Ambient air pollution is estimated to contribute to over three million premature deaths each year. Particulate matter (PM) pollution in particular is a likely contributor to this toll. Unfortunately there is only limited monitoring of air pollution in Sub-saharan Africa, in part because accurate monitoring equipment is too expensive, making it hard to develop or assess policy at national and local level. Low-cost particulate sensors are available, but their limited accuracy means that the data cannot be used reliably without correction. This project will test the hypothesis that when used in combination with a reference instrument and combined with physical insight, low-costs sensor networks can be used to produce models to accurately predict PM, gain insight, and plan policy. We focus on Kampala, where the project team have built a low-cost sensor network over the previous four years. Kampala is a rapidly growing city with persistent dangerous levels of particulate pollution, which regularly exceeds ten-times the WHO's guideline annual mean limit. Many factors contribute to this, including Kampala's geography, its partly unmetalled road network, and activities such as domestic burning of garbage and cooking on solid fuel stoves.

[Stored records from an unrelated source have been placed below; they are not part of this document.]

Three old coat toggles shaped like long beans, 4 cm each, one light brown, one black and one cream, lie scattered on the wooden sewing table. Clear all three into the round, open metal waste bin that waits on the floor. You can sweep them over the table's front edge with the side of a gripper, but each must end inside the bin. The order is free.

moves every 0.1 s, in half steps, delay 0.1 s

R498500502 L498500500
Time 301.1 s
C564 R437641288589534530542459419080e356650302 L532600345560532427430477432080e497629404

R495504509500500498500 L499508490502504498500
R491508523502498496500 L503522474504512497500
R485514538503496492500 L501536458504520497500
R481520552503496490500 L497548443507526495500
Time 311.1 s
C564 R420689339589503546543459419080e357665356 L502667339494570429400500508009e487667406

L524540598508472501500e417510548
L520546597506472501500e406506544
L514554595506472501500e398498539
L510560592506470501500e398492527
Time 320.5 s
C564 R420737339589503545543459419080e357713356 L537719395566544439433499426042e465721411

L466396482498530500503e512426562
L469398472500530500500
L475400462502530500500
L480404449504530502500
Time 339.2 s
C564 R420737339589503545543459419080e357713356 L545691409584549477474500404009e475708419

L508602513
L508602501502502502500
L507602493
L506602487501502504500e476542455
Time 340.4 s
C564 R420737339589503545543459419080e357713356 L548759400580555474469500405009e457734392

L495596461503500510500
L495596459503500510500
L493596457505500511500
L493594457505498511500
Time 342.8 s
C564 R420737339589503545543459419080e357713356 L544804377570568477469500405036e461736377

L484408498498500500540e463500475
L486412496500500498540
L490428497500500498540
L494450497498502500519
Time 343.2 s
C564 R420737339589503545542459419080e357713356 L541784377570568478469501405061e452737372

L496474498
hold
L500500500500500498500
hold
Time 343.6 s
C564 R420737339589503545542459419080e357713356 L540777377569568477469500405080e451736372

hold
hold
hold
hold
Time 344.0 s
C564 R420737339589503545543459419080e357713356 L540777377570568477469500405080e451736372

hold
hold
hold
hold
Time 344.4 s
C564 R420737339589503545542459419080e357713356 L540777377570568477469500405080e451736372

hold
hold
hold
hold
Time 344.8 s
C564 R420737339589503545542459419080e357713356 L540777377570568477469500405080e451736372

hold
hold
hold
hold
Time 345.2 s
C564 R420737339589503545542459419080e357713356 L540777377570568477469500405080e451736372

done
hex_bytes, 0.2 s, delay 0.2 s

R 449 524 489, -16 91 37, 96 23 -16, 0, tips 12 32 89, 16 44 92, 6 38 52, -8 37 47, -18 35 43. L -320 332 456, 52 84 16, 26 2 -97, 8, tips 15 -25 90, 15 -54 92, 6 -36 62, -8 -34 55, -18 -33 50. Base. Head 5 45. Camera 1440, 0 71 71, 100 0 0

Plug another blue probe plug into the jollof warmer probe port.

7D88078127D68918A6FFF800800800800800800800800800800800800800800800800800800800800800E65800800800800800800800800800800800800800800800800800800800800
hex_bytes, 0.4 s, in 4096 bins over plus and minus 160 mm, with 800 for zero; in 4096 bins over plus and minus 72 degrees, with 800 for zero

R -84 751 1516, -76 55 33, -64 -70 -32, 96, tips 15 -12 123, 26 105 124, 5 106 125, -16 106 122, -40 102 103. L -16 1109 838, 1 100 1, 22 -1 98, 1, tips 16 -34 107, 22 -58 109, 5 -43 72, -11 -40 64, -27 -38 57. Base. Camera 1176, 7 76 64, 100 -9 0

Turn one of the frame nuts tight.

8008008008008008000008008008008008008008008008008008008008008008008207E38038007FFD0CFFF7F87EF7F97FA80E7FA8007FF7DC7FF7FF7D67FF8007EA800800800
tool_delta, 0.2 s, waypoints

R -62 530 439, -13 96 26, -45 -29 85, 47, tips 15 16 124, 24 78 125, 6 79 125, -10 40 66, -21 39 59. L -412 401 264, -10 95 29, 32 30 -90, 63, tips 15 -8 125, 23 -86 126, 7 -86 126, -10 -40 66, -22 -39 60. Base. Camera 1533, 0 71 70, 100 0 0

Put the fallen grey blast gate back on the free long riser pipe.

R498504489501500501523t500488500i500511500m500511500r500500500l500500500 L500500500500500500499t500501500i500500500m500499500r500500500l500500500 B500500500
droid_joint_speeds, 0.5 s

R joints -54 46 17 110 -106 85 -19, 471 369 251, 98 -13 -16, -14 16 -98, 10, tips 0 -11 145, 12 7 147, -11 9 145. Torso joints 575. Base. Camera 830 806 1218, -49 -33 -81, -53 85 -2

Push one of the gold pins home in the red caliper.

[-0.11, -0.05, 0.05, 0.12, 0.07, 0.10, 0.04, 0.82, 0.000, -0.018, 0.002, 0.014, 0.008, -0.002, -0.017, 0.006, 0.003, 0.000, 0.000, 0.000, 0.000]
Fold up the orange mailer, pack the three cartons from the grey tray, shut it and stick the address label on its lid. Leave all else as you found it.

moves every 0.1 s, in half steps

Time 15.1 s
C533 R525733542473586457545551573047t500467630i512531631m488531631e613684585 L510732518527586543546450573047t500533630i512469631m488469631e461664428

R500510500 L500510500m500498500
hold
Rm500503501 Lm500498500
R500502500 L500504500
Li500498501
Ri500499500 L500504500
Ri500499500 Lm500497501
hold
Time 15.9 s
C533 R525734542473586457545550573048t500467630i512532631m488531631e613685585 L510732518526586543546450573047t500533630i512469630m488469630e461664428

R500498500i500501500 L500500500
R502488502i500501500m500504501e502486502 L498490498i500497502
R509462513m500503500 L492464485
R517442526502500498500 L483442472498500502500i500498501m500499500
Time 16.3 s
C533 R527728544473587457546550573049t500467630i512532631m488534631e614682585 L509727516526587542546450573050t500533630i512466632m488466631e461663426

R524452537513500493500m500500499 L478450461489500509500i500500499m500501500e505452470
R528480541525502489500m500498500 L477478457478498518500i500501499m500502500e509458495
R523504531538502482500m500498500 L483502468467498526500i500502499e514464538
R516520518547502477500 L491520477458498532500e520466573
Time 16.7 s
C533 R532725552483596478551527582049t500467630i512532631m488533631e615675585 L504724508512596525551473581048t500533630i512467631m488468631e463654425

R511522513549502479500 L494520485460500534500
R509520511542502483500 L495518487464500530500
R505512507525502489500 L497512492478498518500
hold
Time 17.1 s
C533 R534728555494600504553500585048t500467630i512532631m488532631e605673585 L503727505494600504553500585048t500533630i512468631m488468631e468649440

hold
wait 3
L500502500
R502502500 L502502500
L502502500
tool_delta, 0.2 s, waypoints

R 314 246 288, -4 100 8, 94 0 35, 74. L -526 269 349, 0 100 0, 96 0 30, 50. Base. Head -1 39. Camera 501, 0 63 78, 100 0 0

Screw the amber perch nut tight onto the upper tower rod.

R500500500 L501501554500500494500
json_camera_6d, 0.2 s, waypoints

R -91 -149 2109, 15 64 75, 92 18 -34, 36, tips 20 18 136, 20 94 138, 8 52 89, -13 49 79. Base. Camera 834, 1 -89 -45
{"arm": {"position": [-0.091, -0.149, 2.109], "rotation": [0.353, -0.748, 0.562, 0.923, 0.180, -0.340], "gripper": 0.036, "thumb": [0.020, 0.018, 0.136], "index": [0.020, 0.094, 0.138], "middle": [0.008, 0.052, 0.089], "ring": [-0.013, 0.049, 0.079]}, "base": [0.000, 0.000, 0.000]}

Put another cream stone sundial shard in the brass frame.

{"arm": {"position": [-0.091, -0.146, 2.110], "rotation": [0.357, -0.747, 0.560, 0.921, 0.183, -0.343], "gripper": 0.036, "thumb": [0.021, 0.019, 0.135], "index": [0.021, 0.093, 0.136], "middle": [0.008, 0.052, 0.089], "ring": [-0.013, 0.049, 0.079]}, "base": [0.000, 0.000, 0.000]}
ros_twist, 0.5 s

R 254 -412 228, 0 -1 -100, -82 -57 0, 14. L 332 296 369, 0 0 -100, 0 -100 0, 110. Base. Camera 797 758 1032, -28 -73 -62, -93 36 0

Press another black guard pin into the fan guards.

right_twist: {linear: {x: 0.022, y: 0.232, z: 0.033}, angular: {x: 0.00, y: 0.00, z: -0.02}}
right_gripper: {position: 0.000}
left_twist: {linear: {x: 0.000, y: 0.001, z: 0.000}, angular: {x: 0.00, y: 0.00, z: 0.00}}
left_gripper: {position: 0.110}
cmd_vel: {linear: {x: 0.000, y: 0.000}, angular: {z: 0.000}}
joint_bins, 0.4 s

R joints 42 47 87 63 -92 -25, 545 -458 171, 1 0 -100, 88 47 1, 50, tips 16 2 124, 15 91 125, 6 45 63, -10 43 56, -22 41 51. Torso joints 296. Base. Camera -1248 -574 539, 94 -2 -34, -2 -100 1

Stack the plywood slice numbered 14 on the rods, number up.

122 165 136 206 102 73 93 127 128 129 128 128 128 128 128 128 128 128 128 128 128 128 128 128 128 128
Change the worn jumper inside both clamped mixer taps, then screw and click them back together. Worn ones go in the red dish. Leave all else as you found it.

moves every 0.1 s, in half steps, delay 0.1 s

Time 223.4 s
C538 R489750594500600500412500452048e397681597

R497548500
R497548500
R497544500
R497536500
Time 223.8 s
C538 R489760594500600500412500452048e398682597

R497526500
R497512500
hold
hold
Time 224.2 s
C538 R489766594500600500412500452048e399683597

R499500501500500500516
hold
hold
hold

Aims and Objectives: The project team have previously installed a low-cost sensor network, and provide predictions of pollution across the city using a mathematical model known as a Gaussian process. This type of model only uses correlations between measurements, which means that external inputs, such as wind-direction, are not properly handled. Moreover, this type of model can't be used to anticipate the effect of an intervention (for example modelling the impact of a road closure), as this involves extrapolating outside of the training data. We have previously worked with the Kampala Capital City Authority (KCCA) to install fifty sensors across the city, and in this project, we will work with them to develop possible interventions to improve air quality, model their potential impact, and then measure their effectiveness.
The project's mathematical aims are specifically around the development of a new modelling paradigm for models of space and time, and the challenges these pose for training the models on observational data. The purpose is threefold. Firstly, they will allow us to include realistic approximations of physical processes, such as the movement of pollution around a city. Secondly, they will let us work out what is producing the pollution, where and when. Thirdly, they will help the KCCA answer "what if?" questions, e.g. "What if we close Luwum Street to motor traffic?" The models predictions must also report their confidence, so that the KCCA and others know if the results can be trusted.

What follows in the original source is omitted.